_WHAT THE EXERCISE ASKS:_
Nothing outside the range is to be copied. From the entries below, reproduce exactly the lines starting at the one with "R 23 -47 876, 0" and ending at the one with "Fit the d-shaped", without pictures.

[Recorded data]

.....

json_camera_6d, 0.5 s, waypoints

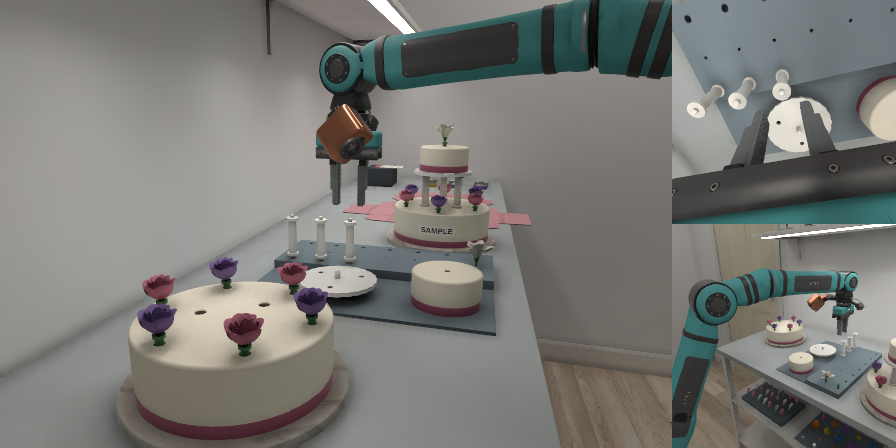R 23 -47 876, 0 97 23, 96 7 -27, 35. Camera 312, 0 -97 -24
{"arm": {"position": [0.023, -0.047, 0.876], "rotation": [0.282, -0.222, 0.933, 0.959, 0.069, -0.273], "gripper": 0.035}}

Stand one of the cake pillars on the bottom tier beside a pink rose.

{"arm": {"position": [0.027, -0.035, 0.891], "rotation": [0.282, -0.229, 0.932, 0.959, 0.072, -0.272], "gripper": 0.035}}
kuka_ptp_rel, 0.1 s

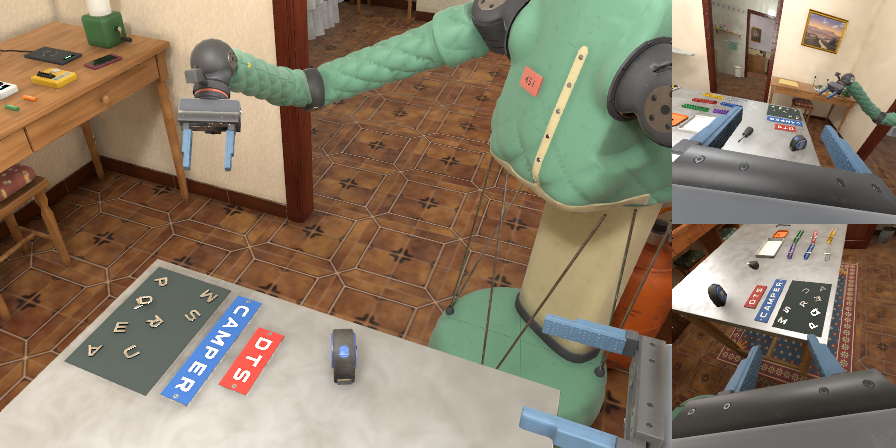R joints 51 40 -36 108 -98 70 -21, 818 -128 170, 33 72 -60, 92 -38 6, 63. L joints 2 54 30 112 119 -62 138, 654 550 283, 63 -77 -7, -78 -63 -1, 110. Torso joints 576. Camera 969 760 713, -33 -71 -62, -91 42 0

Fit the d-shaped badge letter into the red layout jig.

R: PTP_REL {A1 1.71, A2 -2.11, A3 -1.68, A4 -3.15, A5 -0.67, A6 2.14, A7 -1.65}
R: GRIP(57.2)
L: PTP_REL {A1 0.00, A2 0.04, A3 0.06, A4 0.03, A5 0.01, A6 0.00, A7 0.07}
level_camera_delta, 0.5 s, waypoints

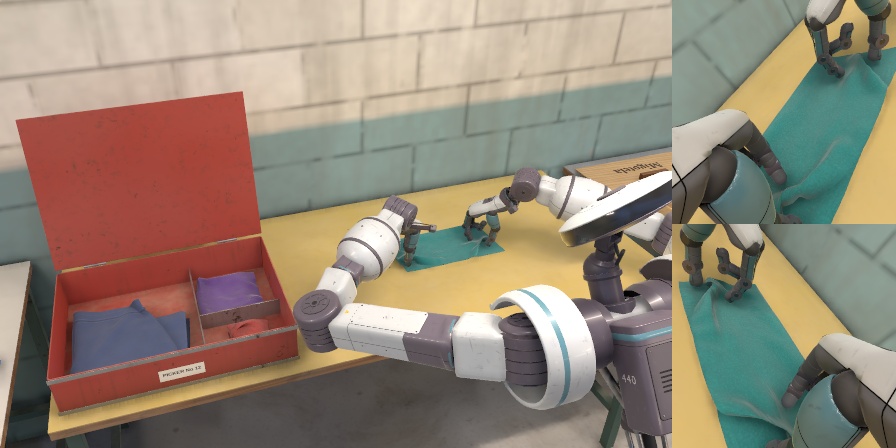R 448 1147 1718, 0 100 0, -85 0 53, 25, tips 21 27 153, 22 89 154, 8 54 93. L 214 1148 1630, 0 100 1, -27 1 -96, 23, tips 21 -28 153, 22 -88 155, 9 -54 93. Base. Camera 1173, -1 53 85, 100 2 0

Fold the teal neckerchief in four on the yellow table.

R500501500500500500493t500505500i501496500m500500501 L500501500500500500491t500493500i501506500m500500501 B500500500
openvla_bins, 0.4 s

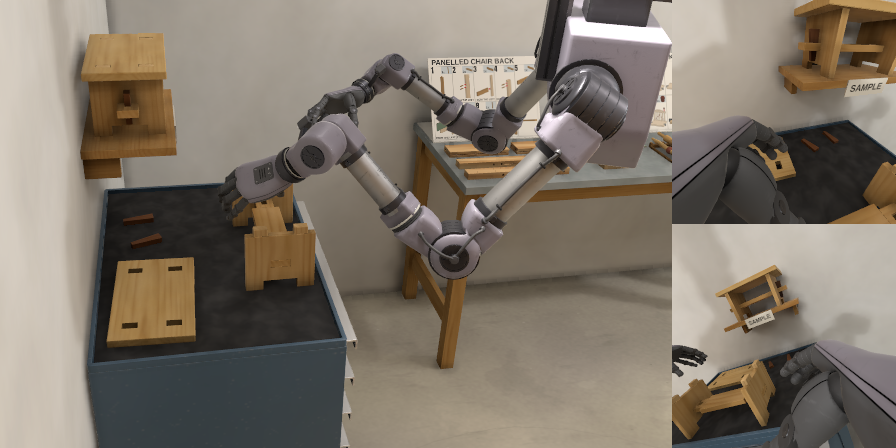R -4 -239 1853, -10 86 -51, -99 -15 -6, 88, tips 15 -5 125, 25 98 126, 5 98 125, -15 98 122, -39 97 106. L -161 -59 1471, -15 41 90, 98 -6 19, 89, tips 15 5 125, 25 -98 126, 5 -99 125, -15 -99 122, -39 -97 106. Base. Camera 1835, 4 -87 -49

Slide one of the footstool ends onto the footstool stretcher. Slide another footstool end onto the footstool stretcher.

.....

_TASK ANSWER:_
R 23 -47 876, 0 97 23, 96 7 -27, 35. Camera 312, 0 -97 -24
{"arm": {"position": [0.023, -0.047, 0.876], "rotation": [0.282, -0.222, 0.933, 0.959, 0.069, -0.273], "gripper": 0.035}}

Stand one of the cake pillars on the bottom tier beside a pink rose.

{"arm": {"position": [0.027, -0.035, 0.891], "rotation": [0.282, -0.229, 0.932, 0.959, 0.072, -0.272], "gripper": 0.035}}
kuka_ptp_rel, 0.1 s

R joints 51 40 -36 108 -98 70 -21, 818 -128 170, 33 72 -60, 92 -38 6, 63. L joints 2 54 30 112 119 -62 138, 654 550 283, 63 -77 -7, -78 -63 -1, 110. Torso joints 576. Camera 969 760 713, -33 -71 -62, -91 42 0

Fit the d-shaped badge letter into the red layout jig.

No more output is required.